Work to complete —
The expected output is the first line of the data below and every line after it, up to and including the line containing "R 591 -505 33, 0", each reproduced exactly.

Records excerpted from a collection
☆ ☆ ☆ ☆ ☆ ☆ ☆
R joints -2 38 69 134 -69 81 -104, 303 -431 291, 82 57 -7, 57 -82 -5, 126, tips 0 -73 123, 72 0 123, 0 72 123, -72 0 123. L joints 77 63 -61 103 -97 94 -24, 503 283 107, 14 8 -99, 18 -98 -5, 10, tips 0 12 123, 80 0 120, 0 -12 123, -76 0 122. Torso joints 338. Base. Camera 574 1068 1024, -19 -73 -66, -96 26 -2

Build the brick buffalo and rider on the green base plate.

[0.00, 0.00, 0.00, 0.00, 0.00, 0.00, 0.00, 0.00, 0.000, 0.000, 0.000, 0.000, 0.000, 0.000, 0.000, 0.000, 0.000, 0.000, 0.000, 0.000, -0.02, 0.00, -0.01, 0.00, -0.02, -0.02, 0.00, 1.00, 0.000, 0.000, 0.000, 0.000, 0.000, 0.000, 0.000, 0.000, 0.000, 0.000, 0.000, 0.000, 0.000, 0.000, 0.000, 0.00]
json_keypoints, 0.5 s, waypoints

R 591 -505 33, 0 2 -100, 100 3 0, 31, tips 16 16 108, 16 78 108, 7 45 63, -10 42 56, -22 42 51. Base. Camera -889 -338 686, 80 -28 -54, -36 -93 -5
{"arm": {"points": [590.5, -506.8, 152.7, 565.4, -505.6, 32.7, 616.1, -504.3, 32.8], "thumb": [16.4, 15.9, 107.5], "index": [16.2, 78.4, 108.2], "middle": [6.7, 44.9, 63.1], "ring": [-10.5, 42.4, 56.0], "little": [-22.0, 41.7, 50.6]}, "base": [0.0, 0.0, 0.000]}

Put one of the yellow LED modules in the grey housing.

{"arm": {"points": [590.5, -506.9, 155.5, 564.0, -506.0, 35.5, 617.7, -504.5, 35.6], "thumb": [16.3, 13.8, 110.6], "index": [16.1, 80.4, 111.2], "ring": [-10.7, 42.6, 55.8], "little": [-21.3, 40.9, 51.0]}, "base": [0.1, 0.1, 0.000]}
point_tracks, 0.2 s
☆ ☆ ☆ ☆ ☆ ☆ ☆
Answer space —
R joints -2 38 69 134 -69 81 -104, 303 -431 291, 82 57 -7, 57 -82 -5, 126, tips 0 -73 123, 72 0 123, 0 72 123, -72 0 123. L joints 77 63 -61 103 -97 94 -24, 503 283 107, 14 8 -99, 18 -98 -5, 10, tips 0 12 123, 80 0 120, 0 -12 123, -76 0 122. Torso joints 338. Base. Camera 574 1068 1024, -19 -73 -66, -96 26 -2

Build the brick buffalo and rider on the green base plate.

[0.00, 0.00, 0.00, 0.00, 0.00, 0.00, 0.00, 0.00, 0.000, 0.000, 0.000, 0.000, 0.000, 0.000, 0.000, 0.000, 0.000, 0.000, 0.000, 0.000, -0.02, 0.00, -0.01, 0.00, -0.02, -0.02, 0.00, 1.00, 0.000, 0.000, 0.000, 0.000, 0.000, 0.000, 0.000, 0.000, 0.000, 0.000, 0.000, 0.000, 0.000, 0.000, 0.000, 0.00]
json_keypoints, 0.5 s, waypoints

R 591 -505 33, 0 2 -100, 100 3 0, 31, tips 16 16 108, 16 78 108, 7 45 63, -10 42 56, -22 42 51. Base. Camera -889 -338 686, 80 -28 -54, -36 -93 -5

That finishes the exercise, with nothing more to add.